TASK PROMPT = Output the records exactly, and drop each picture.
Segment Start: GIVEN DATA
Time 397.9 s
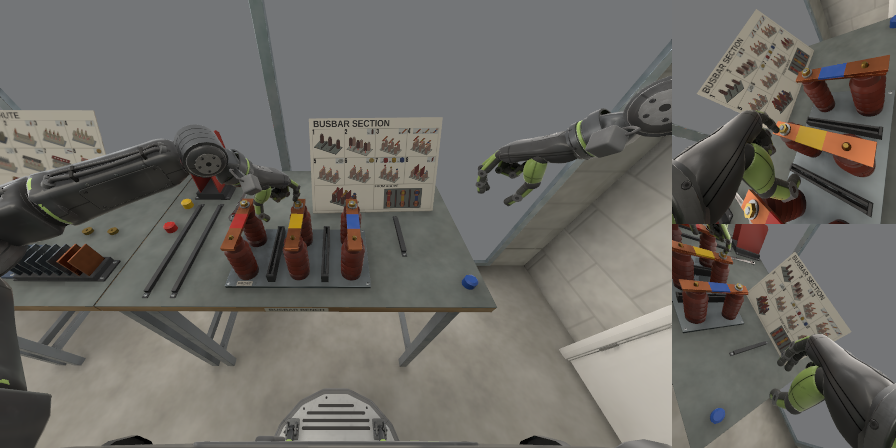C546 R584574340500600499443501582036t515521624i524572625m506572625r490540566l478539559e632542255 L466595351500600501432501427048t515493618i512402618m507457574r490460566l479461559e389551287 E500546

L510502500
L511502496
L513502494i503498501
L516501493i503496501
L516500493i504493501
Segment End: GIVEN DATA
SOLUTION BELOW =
Time 397.9 s
C546 R584574340500600499443501582036t515521624i524572625m506572625r490540566l478539559e632542255 L466595351500600501432501427048t515493618i512402618m507457574r490460566l479461559e389551287 E500546

L510502500
L511502496
L513502494i503498501
L516501493i503496501
L516500493i504493501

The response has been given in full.